Пуаро жестом подозвал официанта и попросил счет.
— Куда теперь, мой друг? — спросил он у Фурнье.
— В сыскную полицию. У них должны быть новости для меня.
— Хорошо. Я пойду с вами. Потом сделаю кое-что по своему плану, а вы, надеюсь, поможете мне.
В сыскной полиции, пока Фурнье отсутствовал, Пуаро возобновил знакомство с шефом детективного отдела, с которым встречался и ранее по поводу одного из своих прежних дел. Мсье Жиль был чрезвычайно вежлив и приветлив.
— Восхищен тем, что вы заинтересовались этим делом, мсье Пуаро.
— Честное слово, дорогой мсье Жиль, все случилось буквально у меня под носом. Это же оскорбление, вы согласны? Представляете: Эркюль Пуаро спал в то время, как совершалось убийство!
Мсье Жиль тактично покачал головой.
— Эти самолеты! В ненастную погоду они так ненадежны.
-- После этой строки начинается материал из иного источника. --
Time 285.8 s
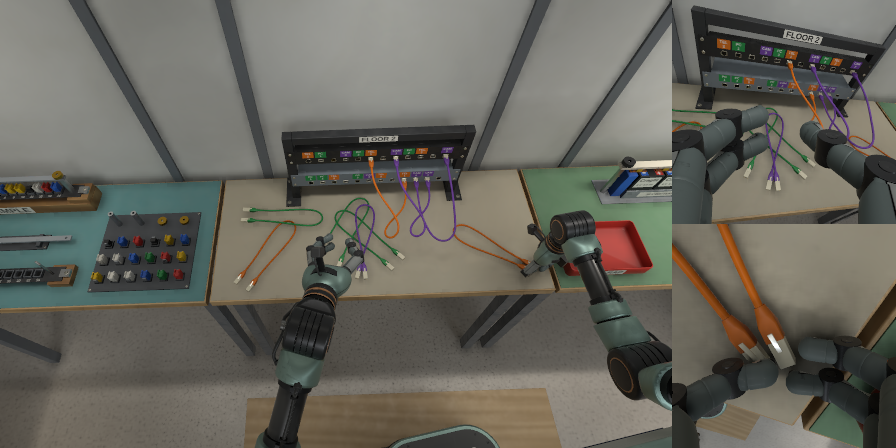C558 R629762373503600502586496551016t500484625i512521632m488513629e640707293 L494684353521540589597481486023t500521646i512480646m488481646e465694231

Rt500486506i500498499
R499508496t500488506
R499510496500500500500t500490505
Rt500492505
Мне самому раз-другой пришлось хлебнуть с ними неприятностей...
— Как говорится, будто армия марширует по желудку, — признался Пуаро. — Но как пищеварительный аппарат влияет на мозговые извилины! Когда на меня нападает mal de mer, я, Эркюль Пуаро, становлюсь существом без серых клеток, с интеллектом ниже среднего! Прискорбно, но факт! О! А вот и наш добрый Фурнье. У вас, я вижу, есть новости!
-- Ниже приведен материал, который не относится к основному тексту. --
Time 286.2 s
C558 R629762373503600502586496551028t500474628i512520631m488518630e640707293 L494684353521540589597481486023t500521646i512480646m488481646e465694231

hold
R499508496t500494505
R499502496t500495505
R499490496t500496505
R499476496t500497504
Обычно меланхоличный Фурнье выглядел теперь чрезвычайно возбужденным и нетерпеливым.
— Да, в самом деле. Грек Зеропулос, торговец древностями, кое-что рассказал полиции о продаже трубки и дротиков. Это случилось тремя днями раньше убийства. Я предлагаю, мсье Жиль, — Фурнье почтительно поклонился шефу, — сейчас подробно расспросить этого человека.
— Конечно, пожалуйста, — позволил Жиль. — Мсье Пуаро будет сопровождать вас?
— Если не возражаете, — тотчас вставая, сказал Пуаро. — Это интересно, весьма интересно.
Салон мсье Зеропулоса, известного торговца-антиквара, находился на улице Сент-Оноре.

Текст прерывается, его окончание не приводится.